Martuscello Regina T, Kerridge Chloë A, Chatterjee Debotri, Hartstone Whitney G, Kuo Sheng-Han, Sims Peter A, Louis Elan D, Faust Phyllis L
Department of Pathology and Cell Biology, Columbia University Medical Center and the New York Presbyterian Hospital, 630 W 168th Street, P&S 15-405, New York, NY, USA; College of Physicians and Surgeons, Columbia University Medical Center and the New York Presbyterian Hospital, 630 W 168th Street, New York, NY, USA.
College of Physicians and Surgeons, Columbia University Medical Center and the New York Presbyterian Hospital, 630 W 168th Street, New York, NY, USA; Department of Neurology, College of Physicians and Surgeons, Columbia University, 630 W 168th Street, BB302, New York, NY, USA.
Neurosci Lett. 2020 Mar 16;721:134540. doi: 10.1016/j.neulet.2019.134540. Epub 2019 Nov 7.
Essential tremor (ET) is one of the most common neurological diseases, with a central feature of an 8-12 Hz kinetic tremor. While previous postmortem studies have identified a cluster of morphological changes in the ET cerebellum centered in/around the Purkinje cell (PC) population, including a loss of PCs in some studies, the underlying molecular mechanisms for these changes are not clear.

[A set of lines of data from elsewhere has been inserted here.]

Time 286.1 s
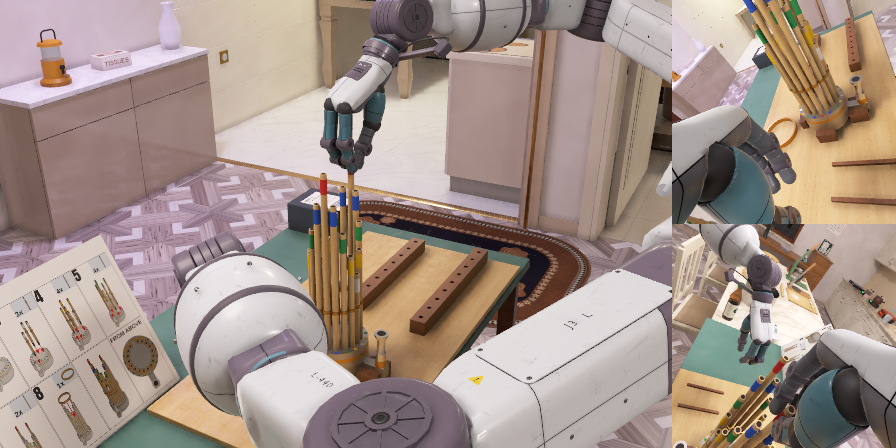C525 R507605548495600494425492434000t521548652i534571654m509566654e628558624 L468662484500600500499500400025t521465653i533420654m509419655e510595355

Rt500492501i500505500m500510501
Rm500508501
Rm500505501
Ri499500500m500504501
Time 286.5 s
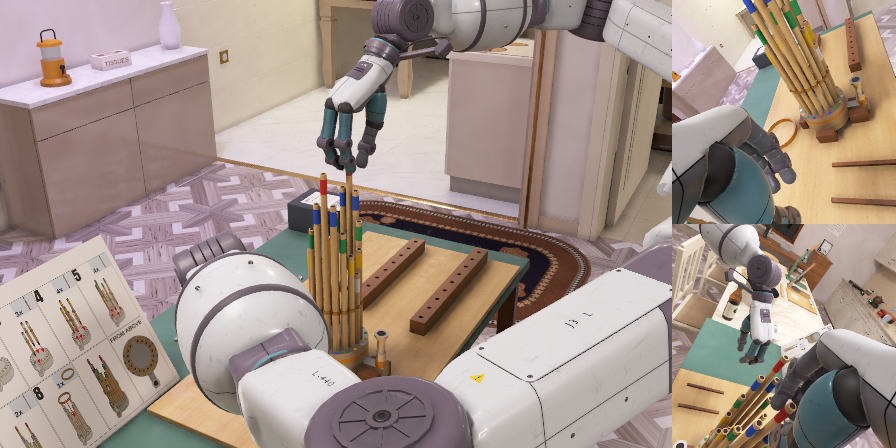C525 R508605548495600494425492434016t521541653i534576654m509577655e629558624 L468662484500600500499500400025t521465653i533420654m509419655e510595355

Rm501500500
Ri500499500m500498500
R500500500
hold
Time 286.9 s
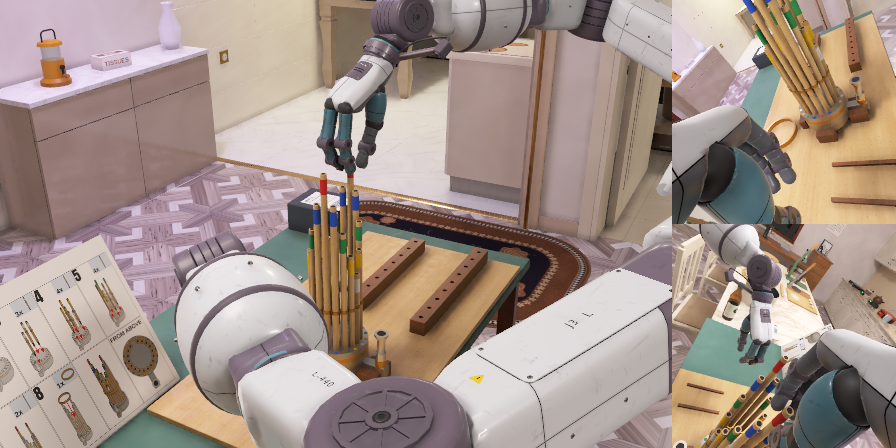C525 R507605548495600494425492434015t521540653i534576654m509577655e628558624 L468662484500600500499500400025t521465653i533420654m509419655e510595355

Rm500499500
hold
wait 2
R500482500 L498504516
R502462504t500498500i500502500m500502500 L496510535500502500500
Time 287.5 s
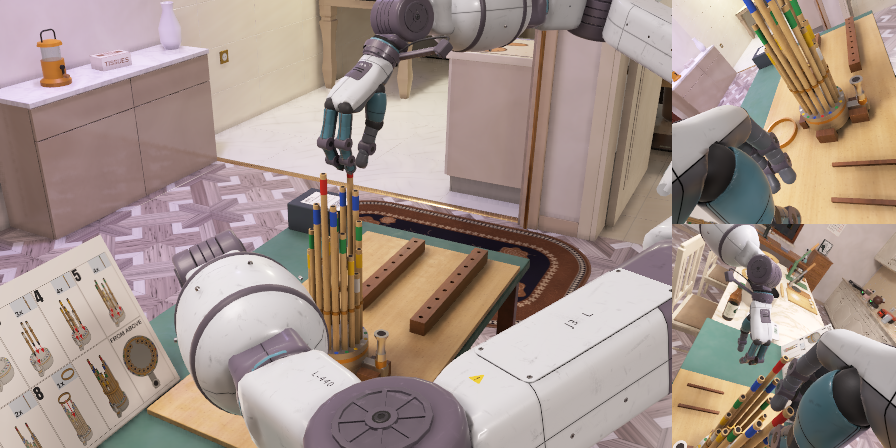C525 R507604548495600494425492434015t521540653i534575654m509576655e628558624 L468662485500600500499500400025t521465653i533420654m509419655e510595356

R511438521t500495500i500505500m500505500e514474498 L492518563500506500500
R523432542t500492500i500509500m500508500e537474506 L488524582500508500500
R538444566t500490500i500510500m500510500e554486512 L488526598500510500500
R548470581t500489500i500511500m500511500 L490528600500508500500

As genomic studies of ET patients have yet to identify major genetic contributors and animal models that fully recapitulate the human disease do not yet exist, the study of human tissue is currently the most applicable method to gain a mechanistic insight into ET disease pathogenesis. To begin exploration of an underlying molecular source of ET disease pathogenesis, we have performed the first transcriptomic analysis by direct sequencing of RNA from frozen cerebellar cortex tissue in 33 ET patients compared to 21 normal controls. Principal component analysis showed a heterogenous distribution of the expression data in ET patients that only partially overlapped with control patients. Differential expression analysis identified 231 differentially expressed gene transcripts ('top gene hits'), a subset of which has defined expression profiles in the cerebellum across neuronal and glial cell types but a largely unknown relationship to cerebellar function and/or ET pathogenesis. Gene set enrichment analysis (GSEA) identified dysregulated pathways of interest and stratified dysregulation among ET cases. By GSEA and mining curated databases, we compiled major categories of dysregulated processes and clustered string networks of known interacting proteins. Here we demonstrate that these 'top gene hits' contribute to regulation of four main biological processes, which are 1) axon guidance, 2) microtubule motor activity, 3) endoplasmic reticulum (ER) to Golgi transport and 4) calcium signaling/synaptic transmission. The results of our transcriptomic analysis suggest there is a range of different processes involved among ET cases, and draws attention to a particular set of genes and regulatory pathways that provide an initial platform to further explore the underlying biology of ET.
特发性震颤(ET)是最常见的神经疾病之一,其主要特征是8 - 12赫兹的运动性震颤。虽然先前的尸检研究已经确定ET患者小脑存在以浦肯野细胞(PC)群体为中心/周围的一系列形态学变化,包括在一些研究中PC的丢失,但这些变化的潜在分子机制尚不清楚。由于对ET患者的基因组研究尚未确定主要的遗传因素,且尚未存在完全重现人类疾病的动物模型,目前对人体组织的研究是深入了解ET疾病发病机制的最适用方法。为了开始探索ET疾病发病机制的潜在分子来源,我们对33例ET患者与21例正常对照的冷冻小脑皮质组织RNA进行了直接测序,首次进行了转录组分析。主成分分析显示ET患者表达数据呈异质性分布,仅部分与对照患者重叠。差异表达分析确定了231个差异表达的基因转录本(“顶级基因命中”),其中一部分在小脑的神经元和神经胶质细胞类型中具有特定的表达谱,但与小脑功能和/或ET发病机制的关系很大程度上未知。基因集富集分析(GSEA)确定了感兴趣的失调途径,并对ET病例中的失调进行了分层。通过GSEA和挖掘精心策划的数据库,我们整理了失调过程的主要类别,并聚类了已知相互作用蛋白质的字符串网络。在这里,我们证明这些“顶级基因命中”有助于调节四个主要生物学过程,即1)轴突导向,2)微管运动活性,3)内质网(ER)到高尔基体运输,以及4)钙信号传导/突触传递。我们的转录组分析结果表明ET病例涉及一系列不同的过程,并提请注意一组特定的基因和调节途径,这些为进一步探索ET的潜在生物学特性提供了一个初始平台。